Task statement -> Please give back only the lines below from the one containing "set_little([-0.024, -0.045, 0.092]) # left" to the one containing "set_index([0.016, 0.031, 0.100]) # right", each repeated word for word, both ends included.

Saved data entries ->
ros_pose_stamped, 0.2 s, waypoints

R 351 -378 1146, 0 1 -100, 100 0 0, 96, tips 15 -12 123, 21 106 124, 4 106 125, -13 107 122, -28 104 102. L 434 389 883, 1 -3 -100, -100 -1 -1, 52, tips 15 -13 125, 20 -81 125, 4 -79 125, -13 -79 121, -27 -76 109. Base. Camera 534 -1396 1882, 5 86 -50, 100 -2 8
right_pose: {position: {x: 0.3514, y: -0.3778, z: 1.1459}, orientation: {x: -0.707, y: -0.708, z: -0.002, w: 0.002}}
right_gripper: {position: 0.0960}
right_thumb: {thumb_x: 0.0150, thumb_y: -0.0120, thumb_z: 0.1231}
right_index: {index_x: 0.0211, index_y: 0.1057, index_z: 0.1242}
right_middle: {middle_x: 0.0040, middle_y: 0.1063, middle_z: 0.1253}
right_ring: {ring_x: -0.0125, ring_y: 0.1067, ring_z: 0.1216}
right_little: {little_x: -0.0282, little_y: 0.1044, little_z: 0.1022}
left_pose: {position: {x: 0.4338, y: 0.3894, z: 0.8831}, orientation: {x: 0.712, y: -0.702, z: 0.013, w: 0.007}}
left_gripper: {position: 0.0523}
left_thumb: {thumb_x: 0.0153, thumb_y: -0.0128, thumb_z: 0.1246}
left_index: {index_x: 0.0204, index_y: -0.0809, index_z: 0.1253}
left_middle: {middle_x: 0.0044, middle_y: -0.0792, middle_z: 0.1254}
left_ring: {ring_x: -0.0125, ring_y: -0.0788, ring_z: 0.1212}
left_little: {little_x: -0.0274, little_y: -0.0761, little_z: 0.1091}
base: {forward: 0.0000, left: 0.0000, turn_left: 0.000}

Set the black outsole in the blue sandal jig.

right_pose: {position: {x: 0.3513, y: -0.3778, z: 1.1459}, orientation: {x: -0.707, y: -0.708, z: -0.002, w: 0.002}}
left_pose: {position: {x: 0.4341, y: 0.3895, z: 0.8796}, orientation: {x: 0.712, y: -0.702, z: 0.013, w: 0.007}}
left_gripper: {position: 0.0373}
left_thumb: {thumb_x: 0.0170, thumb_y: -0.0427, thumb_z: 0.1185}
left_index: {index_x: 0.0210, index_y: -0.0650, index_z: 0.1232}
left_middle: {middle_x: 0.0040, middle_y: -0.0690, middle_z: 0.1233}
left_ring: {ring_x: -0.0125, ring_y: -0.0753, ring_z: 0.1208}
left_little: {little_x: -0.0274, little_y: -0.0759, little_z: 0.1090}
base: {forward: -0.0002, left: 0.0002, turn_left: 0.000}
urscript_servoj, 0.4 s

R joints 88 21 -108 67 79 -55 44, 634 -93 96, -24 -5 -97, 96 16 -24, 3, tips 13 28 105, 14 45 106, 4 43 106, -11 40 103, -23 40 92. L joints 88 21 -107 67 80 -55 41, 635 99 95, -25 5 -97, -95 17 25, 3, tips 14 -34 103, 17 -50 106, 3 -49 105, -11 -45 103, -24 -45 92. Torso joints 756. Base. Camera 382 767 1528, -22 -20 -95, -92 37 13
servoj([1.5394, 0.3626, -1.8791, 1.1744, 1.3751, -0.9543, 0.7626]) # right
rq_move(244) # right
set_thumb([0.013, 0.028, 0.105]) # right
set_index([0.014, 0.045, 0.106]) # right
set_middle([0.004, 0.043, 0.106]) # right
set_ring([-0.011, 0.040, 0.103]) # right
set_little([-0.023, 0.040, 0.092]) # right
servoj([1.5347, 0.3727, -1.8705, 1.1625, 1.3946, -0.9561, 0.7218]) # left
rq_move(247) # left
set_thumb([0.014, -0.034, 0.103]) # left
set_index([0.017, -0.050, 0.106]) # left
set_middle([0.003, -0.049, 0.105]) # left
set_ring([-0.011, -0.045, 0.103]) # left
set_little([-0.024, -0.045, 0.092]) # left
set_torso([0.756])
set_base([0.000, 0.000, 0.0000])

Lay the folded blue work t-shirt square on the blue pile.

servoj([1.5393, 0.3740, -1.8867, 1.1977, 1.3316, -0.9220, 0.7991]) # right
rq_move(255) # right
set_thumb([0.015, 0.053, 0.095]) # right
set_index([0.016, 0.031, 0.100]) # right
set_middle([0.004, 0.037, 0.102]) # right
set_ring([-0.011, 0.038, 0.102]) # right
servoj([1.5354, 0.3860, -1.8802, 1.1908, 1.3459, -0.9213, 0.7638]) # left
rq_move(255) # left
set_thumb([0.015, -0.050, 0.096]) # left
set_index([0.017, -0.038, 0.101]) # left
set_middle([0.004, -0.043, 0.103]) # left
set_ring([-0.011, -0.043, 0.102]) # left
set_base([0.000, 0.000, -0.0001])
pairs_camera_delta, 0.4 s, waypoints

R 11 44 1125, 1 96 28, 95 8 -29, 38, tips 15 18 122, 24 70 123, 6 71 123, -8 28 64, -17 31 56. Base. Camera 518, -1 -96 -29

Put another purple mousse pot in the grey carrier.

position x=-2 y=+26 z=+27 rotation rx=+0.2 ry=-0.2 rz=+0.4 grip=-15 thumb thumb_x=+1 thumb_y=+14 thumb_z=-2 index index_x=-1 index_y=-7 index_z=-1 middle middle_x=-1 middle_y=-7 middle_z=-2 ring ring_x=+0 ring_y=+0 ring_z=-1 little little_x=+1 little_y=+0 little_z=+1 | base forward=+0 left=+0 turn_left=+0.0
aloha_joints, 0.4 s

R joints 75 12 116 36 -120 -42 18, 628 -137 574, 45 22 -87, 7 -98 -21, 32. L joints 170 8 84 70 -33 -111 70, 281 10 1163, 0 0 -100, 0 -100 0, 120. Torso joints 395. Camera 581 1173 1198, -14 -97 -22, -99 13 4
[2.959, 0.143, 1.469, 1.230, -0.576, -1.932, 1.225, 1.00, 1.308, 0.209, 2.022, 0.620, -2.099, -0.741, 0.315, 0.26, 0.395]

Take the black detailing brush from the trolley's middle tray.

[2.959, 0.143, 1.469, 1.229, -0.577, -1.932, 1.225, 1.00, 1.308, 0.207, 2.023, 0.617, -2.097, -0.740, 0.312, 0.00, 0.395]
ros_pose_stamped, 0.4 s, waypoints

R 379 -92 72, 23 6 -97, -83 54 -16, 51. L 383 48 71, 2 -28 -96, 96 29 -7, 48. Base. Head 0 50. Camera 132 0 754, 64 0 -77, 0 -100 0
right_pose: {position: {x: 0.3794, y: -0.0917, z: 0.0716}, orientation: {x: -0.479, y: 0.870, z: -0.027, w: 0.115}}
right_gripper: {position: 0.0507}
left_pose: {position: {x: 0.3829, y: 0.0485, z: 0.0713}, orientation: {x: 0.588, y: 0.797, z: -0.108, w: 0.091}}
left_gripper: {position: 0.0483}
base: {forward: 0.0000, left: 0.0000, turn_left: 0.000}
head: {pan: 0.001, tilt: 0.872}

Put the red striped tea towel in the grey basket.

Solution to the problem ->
set_little([-0.024, -0.045, 0.092]) # left
set_torso([0.756])
set_base([0.000, 0.000, 0.0000])

Lay the folded blue work t-shirt square on the blue pile.

servoj([1.5393, 0.3740, -1.8867, 1.1977, 1.3316, -0.9220, 0.7991]) # right
rq_move(255) # right
set_thumb([0.015, 0.053, 0.095]) # right
set_index([0.016, 0.031, 0.100]) # right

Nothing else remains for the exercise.